Selenium is the cofactor for every deiodinase enzyme that converts T4 to active T3.3,6 It also protects thyroid tissue from oxidative damage produced during hormone synthesis.5 Iodine supplementation without adequate selenium increases oxidative burden on the gland and reduces the ability to convert hormone — the combination most likely to drive autoimmune flares. Selenium repletion before iodine intervention is one of the most consistent findings in the functional thyroid literature.
What testing best establishes iodine status?
No single test is perfect. Spot urinary iodine reflects recent intake. 24-hour urinary iodine is more reliable but logistically demanding. Iodine loading tests have interpretive complexities and aren't universally accepted. In practice, a careful dietary history combined with a complete thyroid panel — particularly the antibody status — gives more clinically actionable information than any single iodine test in isolation.
Are there populations where iodine needs are different?
Yes. Pregnancy and lactation substantially increase iodine requirements — the developing fetus depends entirely on maternal thyroid hormone in the first trimester for brain development. Prenatal protocols should include adequate iodine (typically 150-220 mcg daily) alongside selenium and iron. This is one context where the deficiency risk significantly outweighs the autoimmunity risk for most individuals, though antibody status should still inform the approach.
References
- Zimmermann, M. B., & Boelaert, K. (2015). Iodine deficiency and thyroid disorders. The Lancet Diabetes & Endocrinology, 3(4), 286-295. https://doi.org/10.1016/S2213-8587(14)70225-6
- Triggiani, V., Tafaro, E., Giagulli, V. A., Sabbà, C., Resta, F., Licchelli, B., & Guastamacchia, E. (2009). Role of iodine, selenium and other micronutrients in thyroid function and disorders. Endocrine, Metabolic & Immune Disorders-Drug Targets, 9(3), 277-294.
- Chaker, L., Bianco, A. C., Jonklaas, J., & Peeters, R. P. (2017). Hypothyroidism. The Lancet, 390(10101), 1550-1562. https://doi.org/10.1016/S0140-6736(17)30703-1
- Beard, J. L., Borel, M. J., & Derr, J. (1990). Impaired thermoregulation and thyroid function in iron-deficiency anemia. American Journal of Clinical Nutrition, 52(5), 813-819.

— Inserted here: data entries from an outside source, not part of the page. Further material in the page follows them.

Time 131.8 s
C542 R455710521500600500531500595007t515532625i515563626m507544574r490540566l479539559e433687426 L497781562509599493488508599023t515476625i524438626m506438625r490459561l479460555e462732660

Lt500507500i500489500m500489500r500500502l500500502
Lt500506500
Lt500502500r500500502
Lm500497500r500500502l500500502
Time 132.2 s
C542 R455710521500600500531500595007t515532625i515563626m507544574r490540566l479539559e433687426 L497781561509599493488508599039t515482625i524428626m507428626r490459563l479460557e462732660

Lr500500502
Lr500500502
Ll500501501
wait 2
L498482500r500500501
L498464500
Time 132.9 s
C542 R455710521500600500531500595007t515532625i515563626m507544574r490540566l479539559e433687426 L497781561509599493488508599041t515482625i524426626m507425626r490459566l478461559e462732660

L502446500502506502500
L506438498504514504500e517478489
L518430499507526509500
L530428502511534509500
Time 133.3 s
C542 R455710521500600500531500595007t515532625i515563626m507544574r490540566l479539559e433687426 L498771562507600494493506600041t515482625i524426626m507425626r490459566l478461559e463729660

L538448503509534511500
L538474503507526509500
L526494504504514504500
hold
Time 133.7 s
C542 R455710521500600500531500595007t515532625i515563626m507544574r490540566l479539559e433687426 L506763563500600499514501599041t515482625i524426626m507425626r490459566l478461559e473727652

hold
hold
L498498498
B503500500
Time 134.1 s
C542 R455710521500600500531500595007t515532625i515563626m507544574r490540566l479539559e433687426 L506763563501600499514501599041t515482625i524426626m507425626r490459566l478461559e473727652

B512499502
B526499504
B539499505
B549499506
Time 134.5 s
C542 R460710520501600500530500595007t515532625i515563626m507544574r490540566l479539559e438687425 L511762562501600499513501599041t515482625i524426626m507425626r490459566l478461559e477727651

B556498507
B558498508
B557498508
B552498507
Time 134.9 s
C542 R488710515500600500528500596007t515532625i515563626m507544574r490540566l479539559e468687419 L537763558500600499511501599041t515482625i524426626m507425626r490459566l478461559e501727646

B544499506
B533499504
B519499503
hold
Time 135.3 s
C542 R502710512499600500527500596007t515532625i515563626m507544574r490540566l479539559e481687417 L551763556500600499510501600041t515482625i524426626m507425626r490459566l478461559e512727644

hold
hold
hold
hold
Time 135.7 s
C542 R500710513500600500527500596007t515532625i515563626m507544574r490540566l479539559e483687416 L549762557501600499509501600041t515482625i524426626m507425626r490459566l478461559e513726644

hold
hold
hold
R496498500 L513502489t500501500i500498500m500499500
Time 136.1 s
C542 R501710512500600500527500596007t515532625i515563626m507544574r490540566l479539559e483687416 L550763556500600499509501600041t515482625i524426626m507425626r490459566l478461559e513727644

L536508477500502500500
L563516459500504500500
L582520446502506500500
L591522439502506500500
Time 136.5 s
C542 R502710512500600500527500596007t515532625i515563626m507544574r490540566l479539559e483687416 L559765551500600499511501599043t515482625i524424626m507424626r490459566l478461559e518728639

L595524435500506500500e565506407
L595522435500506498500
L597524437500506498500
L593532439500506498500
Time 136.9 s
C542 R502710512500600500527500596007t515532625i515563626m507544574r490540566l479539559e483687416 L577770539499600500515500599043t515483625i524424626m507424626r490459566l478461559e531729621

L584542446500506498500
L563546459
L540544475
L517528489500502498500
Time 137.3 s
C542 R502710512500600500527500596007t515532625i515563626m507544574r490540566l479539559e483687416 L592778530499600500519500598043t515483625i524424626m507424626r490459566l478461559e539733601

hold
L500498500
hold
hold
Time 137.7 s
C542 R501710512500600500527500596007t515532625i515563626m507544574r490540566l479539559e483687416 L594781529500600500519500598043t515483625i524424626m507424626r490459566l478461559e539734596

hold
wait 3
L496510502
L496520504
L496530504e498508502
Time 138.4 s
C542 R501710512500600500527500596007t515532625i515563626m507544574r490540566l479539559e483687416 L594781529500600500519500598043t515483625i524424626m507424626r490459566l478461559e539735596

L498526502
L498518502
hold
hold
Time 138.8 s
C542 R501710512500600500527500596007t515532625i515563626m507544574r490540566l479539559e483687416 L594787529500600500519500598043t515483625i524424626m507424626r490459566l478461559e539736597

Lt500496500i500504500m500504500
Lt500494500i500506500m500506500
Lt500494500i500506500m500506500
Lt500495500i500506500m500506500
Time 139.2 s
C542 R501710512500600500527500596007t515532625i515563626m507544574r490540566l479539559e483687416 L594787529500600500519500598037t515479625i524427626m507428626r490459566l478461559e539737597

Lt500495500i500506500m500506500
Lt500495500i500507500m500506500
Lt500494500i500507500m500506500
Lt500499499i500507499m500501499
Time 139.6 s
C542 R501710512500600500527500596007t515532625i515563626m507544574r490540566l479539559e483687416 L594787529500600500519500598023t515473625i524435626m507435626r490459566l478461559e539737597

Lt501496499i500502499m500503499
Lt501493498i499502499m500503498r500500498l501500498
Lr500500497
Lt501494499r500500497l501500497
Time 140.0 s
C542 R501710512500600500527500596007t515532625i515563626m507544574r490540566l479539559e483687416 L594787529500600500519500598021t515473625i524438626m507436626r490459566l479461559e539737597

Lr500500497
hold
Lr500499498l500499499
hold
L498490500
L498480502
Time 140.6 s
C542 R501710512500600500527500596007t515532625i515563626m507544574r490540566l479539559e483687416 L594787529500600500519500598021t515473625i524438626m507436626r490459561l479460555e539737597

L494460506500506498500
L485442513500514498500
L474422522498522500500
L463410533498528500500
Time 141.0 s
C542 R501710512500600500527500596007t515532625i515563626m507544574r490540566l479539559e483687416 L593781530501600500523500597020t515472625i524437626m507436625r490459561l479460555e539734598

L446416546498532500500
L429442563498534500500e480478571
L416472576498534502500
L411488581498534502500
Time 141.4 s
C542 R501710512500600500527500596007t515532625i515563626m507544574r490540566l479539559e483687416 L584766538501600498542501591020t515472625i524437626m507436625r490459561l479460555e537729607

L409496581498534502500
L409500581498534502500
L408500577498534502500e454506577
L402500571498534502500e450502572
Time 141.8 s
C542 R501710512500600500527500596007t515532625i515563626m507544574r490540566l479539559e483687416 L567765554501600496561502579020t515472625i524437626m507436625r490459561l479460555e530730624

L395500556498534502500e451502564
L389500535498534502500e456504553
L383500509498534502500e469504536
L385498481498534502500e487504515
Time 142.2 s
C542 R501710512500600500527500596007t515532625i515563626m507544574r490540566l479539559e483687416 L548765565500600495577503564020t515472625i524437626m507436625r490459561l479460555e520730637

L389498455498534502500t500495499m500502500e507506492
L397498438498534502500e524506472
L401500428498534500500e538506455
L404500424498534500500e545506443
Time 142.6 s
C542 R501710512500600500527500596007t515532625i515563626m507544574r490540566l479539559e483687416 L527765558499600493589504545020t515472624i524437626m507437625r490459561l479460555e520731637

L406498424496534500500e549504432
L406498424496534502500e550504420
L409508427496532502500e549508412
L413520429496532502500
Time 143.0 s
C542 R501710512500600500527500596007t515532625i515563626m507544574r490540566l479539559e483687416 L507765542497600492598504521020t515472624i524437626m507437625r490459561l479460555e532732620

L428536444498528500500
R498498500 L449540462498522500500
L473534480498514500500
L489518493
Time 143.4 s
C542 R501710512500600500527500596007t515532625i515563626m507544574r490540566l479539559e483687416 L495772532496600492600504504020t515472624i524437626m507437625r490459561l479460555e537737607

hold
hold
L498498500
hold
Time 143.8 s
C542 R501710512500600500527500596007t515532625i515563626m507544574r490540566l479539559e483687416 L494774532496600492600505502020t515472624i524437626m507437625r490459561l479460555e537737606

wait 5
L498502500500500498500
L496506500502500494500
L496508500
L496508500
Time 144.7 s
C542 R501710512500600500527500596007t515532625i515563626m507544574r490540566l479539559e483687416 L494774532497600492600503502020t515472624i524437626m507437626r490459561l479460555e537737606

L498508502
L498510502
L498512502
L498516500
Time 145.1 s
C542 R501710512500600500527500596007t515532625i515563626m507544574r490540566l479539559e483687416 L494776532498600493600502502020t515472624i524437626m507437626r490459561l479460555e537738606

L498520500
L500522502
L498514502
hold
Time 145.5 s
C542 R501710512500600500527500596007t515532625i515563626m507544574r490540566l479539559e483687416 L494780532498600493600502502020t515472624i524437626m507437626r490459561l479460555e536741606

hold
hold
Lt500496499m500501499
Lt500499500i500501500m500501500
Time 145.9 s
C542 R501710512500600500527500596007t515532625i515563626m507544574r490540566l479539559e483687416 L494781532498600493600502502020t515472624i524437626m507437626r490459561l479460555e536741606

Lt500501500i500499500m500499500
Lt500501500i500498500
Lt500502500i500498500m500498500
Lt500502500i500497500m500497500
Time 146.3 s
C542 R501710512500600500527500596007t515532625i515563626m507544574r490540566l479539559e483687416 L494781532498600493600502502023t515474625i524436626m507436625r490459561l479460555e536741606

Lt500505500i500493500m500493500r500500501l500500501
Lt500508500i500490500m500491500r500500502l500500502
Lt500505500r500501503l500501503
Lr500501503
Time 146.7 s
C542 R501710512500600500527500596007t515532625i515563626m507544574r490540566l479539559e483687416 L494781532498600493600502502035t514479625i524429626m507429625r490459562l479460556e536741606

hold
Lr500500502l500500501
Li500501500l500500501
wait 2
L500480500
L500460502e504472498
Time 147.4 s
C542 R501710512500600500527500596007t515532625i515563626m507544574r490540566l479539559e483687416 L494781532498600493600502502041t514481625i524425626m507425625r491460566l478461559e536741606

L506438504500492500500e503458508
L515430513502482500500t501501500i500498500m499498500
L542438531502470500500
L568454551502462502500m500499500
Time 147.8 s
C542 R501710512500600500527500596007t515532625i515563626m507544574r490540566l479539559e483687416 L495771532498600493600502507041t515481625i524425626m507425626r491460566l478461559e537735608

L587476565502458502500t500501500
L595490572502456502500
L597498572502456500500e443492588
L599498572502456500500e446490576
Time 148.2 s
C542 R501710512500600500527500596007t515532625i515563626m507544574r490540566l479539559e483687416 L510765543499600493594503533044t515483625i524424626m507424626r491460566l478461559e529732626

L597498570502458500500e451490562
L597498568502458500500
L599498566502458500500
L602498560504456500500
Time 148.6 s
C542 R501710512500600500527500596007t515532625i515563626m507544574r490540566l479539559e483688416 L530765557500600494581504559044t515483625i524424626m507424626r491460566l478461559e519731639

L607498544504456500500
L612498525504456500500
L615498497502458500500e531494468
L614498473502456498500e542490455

- Ventura, M., Melo, M., & Carrilho, F. (2017). Selenium and thyroid disease: From pathophysiology to treatment. International Journal of Endocrinology, 2017, 1297658. https://doi.org/10.1155/2017/1297658
- Bianco, A. C., Salvatore, D., Gereben, B., Berry, M. J., & Larsen, P. R. (2002). Biochemistry, cellular and molecular biology, and physiological roles of the iodothyronine selenodeiodinases. Endocrine Reviews, 23(1), 38-89. https://doi.org/10.1210/edrv.23.1.0455
- Köhrle, J., Jakob, F., Contempré, B., & Dumont, J. E. (2005). Selenium, the thyroid, and the endocrine system. Endocrine Reviews, 26(7), 944-984. https://doi.org/10.1210/er.2001-0034
- Toulis, K. A., Anastasilakis, A. D., Tzellos, T. G., Goulis, D. G., & Kouvelas, D. (2010). Selenium supplementation in the treatment of Hashimoto's thyroiditis: A systematic review and a meta-analysis. Thyroid, 20(10), 1163-1173. https://doi.org/10.1089/thy.2009.0351
- Wang, F., Wang, Y., Wang, L., Wang, X., Sun, C., Xing, M., & Zhao, Y. (2023). Selenium and thyroid diseases. Frontiers in Endocrinology, 14, 1133000. https://doi.org/10.3389/fendo.2023.1133000
- Olin, K. L., Walter, R. M., & Keen, C. L. (1994). Copper deficiency affects selenoglutathione peroxidase and selenodeiodinase activities and antioxidant defense in weanling rats. American Journal of Clinical Nutrition, 59(3), 654-658.